Let $A,C\in\mathbb{R}^{m\times n}$, $n\ge m$, $B\in\mathbb{R}^{n\times m}$, and $P$ be a real positive definite $m\times m$ matrix. Denote by $\mathcal{S}^n$ the space of $n\times n$ real symmetric matrices. Suppose that $AB$ is non-singular. Let us define
$$F := (AB)^{-1} CB (AB)^{-1}P(AB)^{-\top} + (AB)^{-1}P(AB)^{-\top}(CB)^\top (AB)^{-\top}.$$
Next, consider the scalar function $$ c(X)=\mathrm{tr}(B^{\top}XBF) $$ where $X\in\mathcal{S}^n$ is such that $B^{\top}XB\ne 0$ and $\mathrm{tr}(\cdot)$ denotes the trace operator.

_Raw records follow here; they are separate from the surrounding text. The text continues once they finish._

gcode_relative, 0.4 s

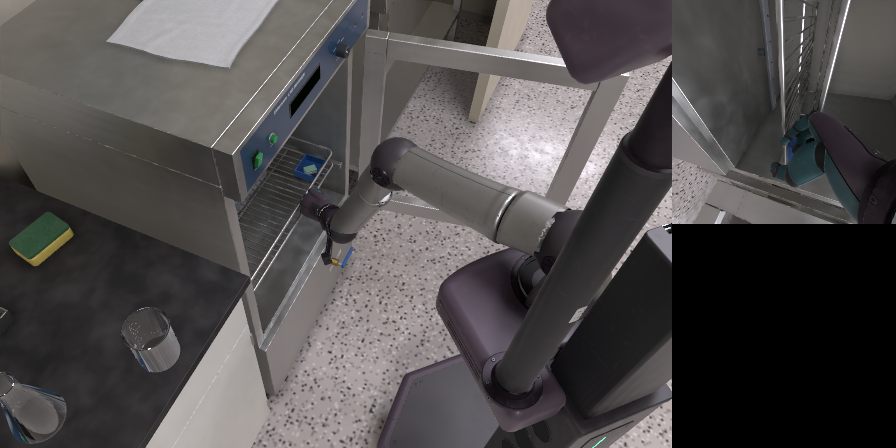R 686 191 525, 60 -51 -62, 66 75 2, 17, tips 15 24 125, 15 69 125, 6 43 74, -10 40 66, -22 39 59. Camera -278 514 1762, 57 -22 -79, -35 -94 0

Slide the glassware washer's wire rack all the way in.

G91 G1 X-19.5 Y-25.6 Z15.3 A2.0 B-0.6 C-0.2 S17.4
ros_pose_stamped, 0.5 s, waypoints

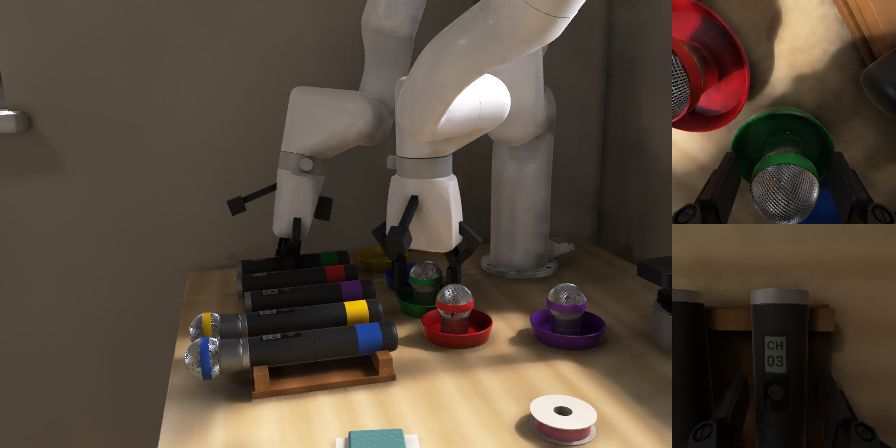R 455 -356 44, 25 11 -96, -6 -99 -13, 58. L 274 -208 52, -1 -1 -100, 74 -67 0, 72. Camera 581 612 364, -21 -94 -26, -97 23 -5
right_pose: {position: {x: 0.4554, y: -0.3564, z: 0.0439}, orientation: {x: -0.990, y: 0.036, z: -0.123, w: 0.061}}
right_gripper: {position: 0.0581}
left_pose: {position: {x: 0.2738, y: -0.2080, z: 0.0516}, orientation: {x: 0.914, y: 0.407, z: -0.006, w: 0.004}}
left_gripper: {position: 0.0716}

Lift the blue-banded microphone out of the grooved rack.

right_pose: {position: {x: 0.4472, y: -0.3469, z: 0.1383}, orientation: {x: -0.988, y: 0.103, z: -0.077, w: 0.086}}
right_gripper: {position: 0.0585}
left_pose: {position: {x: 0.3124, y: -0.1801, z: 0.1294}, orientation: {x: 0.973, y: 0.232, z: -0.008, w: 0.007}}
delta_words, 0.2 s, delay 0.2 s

Is it possible to find a suitable $X$ such that $c(X)$ turns into a quadratic expression, i.e., something of the form $$ c(X)=\mathrm{tr}(L^\top Y L), $$ where $L$ and $Y$ are functions of $A,B,C,P$ and $Y$ is positive definite?
Note. I made several attempts with different $X$'s, but without any success yet. Hence, I wonder whether there is a rationale to follow either to get a positive answer to my question or to prove that this is actually not doable.